The S&P 500's cyclically adjusted price-to-earnings ratio is inching closer to its dot-com-era highs, a level the market has touched only once before. That comparison is what makes the current reading unsettling for long-term investors.

A valuation gauge built to cut through noise

The CAPE ratio divides the current level of the S&P 500 by the average of inflation-adjusted earnings over the past 10 years. Because it smooths a decade of profits, it strips out the distortions that can make an ordinary price-to-earnings ratio look artificially high or low in a single year.

When the reading climbs, it usually signals that prices are rising faster than underlying earnings. Over the long run, higher CAPE readings have been followed by more modest stock returns, because frothy markets leave less room for further multiple expansion.

The only prior match was the dot-com peak

Historical annual averages show the CAPE ratio reached or surpassed 40 for consecutive years only once: in 1999 and 2000, when it hit 42.1 and 41.7. Those readings came during the height of dot-com euphoria, as investors poured capital into internet start-ups and established technology companies alike.
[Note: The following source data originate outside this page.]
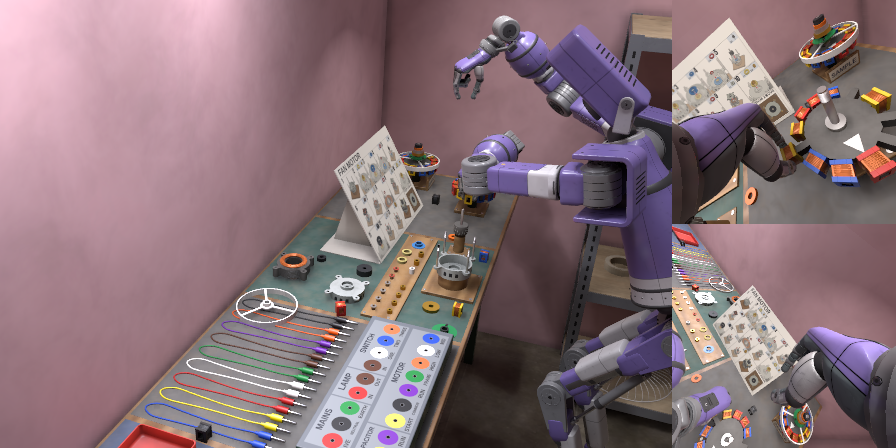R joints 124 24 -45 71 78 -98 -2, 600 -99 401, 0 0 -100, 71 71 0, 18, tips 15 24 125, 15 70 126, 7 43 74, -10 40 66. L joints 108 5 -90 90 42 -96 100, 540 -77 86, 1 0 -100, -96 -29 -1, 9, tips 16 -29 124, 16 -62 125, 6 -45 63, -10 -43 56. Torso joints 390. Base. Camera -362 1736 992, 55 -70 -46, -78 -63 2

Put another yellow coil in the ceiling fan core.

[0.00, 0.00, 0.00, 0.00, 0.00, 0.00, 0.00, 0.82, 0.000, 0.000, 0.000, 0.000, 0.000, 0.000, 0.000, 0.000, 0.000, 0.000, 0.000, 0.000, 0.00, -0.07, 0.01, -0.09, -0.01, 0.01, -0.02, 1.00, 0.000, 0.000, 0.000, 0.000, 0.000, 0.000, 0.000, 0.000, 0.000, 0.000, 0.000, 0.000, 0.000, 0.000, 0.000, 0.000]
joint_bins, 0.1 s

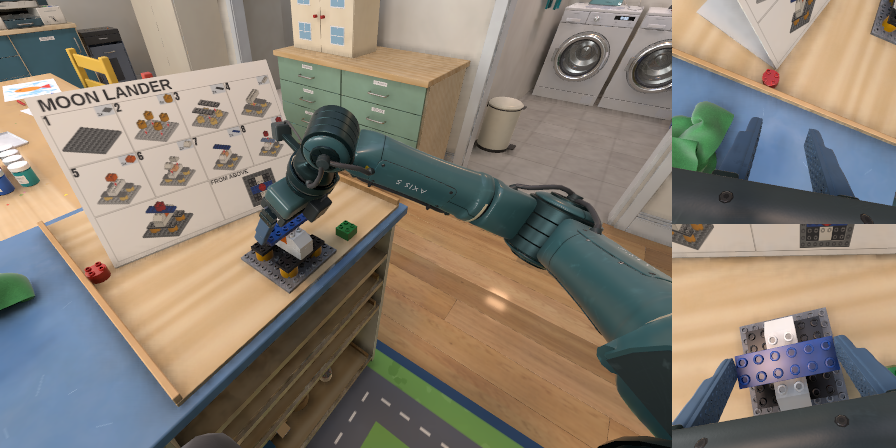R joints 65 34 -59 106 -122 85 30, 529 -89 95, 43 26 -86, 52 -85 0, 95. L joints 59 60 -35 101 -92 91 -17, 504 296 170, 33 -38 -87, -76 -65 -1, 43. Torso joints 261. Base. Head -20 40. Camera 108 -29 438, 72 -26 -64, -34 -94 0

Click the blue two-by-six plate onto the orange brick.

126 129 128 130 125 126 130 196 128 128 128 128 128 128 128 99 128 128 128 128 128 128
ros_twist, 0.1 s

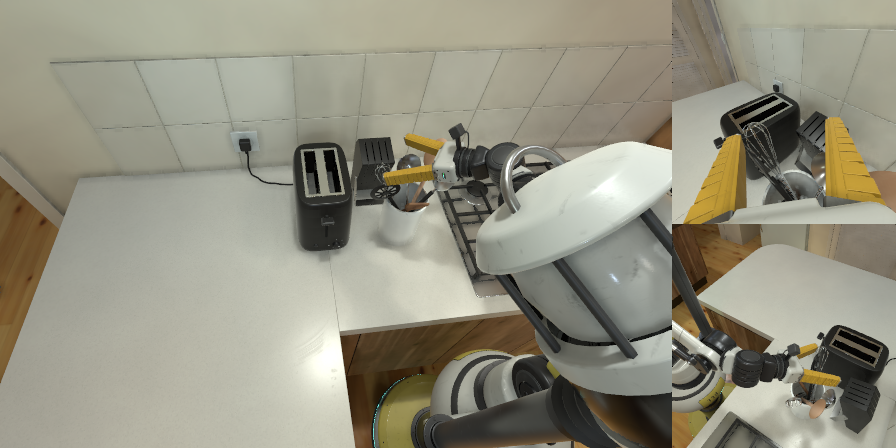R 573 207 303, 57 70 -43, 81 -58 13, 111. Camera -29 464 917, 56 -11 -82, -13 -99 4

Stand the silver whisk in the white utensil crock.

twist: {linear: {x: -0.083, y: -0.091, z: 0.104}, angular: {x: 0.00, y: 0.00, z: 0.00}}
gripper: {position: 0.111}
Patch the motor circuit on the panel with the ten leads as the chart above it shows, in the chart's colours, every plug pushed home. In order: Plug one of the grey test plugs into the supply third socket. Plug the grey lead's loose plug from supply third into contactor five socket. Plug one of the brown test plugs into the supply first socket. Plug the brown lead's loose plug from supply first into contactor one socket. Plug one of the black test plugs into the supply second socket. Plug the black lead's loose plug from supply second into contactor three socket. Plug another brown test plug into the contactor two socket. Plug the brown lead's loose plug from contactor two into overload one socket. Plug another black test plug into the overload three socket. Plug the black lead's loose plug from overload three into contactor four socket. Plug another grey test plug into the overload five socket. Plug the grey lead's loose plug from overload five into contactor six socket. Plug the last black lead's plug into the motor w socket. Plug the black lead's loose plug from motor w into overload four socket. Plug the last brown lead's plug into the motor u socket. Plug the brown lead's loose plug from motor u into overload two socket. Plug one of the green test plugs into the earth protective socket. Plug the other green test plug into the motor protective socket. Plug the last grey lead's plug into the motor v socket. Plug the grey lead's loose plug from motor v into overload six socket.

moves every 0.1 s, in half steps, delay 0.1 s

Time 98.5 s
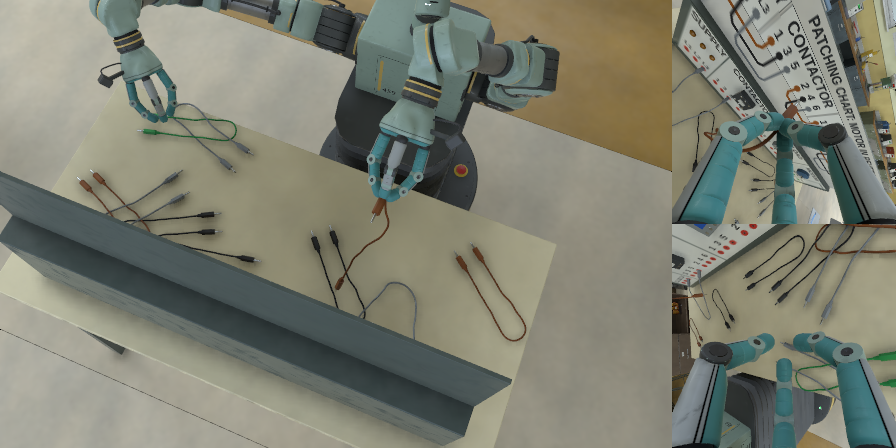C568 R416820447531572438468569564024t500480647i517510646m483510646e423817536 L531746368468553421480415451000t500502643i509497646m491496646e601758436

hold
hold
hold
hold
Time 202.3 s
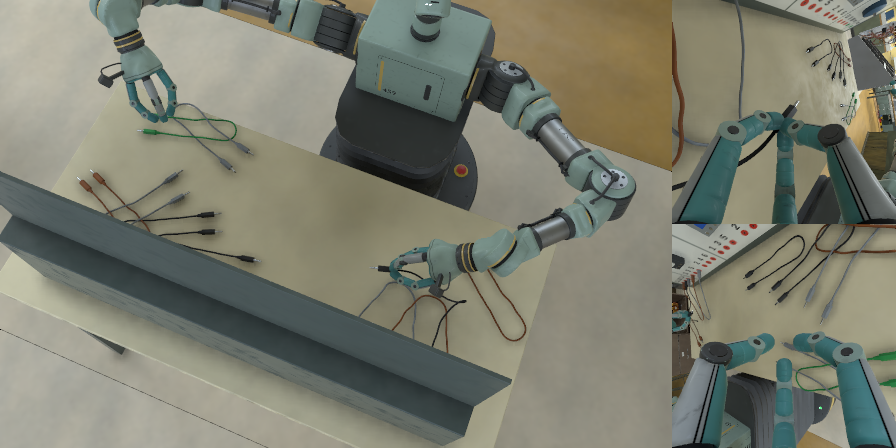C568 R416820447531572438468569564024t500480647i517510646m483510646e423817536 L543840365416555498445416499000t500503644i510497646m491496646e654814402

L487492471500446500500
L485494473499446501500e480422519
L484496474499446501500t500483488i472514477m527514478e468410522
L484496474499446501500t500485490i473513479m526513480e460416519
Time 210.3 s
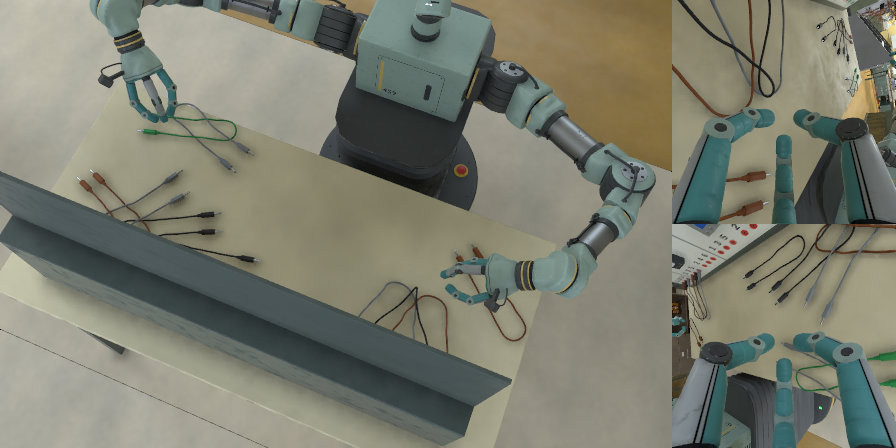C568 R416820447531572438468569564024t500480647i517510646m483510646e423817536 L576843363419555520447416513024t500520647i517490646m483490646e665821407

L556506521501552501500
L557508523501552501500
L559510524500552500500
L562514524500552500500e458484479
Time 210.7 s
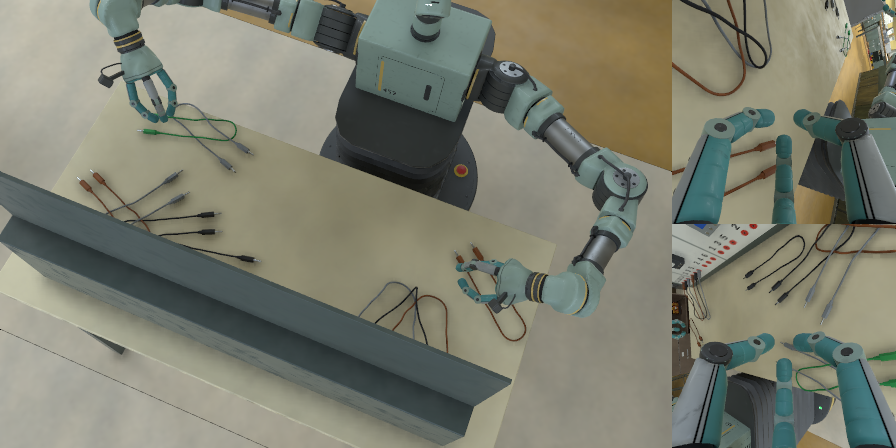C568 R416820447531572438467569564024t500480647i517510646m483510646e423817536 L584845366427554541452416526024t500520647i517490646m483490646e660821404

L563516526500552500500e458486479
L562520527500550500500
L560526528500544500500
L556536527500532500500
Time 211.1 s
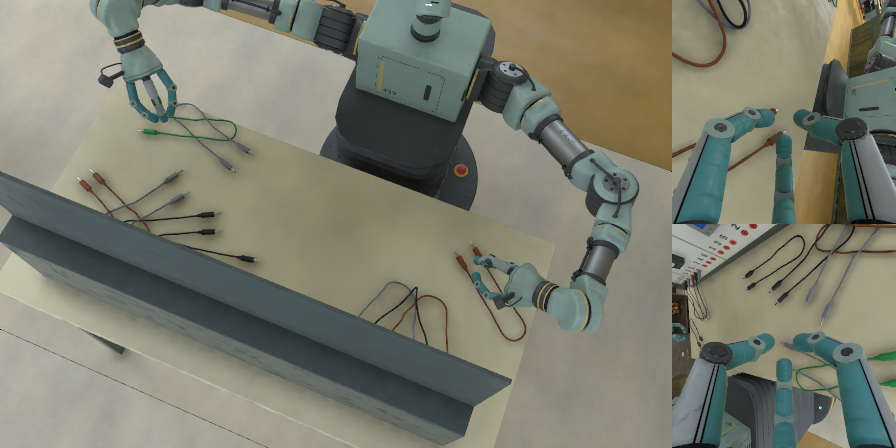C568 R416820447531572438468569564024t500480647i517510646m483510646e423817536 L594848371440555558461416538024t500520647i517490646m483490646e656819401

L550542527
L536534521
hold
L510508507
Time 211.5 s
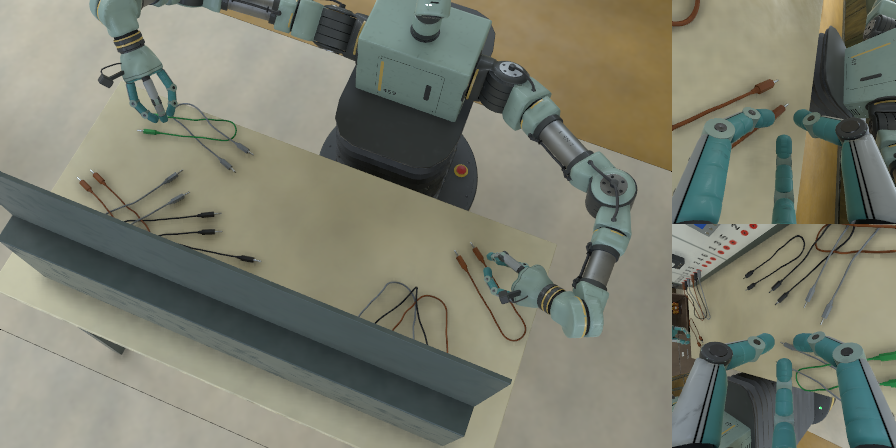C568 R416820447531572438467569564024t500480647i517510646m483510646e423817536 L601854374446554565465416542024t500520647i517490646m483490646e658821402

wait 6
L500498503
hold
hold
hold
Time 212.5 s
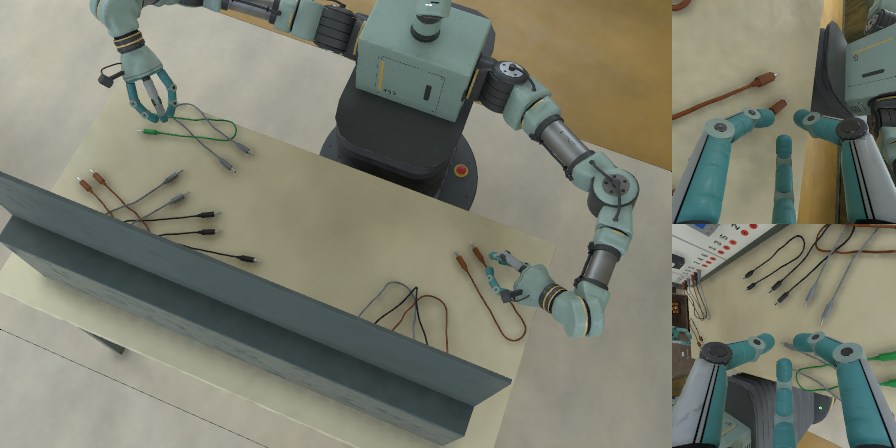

The unwinding that followed was severe. Beginning in 2000, the Nasdaq fell more than 75% from its peak and the S&P 500 entered a bear market that lasted into 2002.

What the signal does and does not say

The current CAPE ratio has not yet matched those extremes, which is why the Fool frames the elevated level as an invitation to caution. A continued rise could foreshadow weaker total returns or a meaningful drawdown, though such outcomes are never certain.

Instead of trying to time the market, the article suggests investors lean on broad diversification across sectors and asset classes.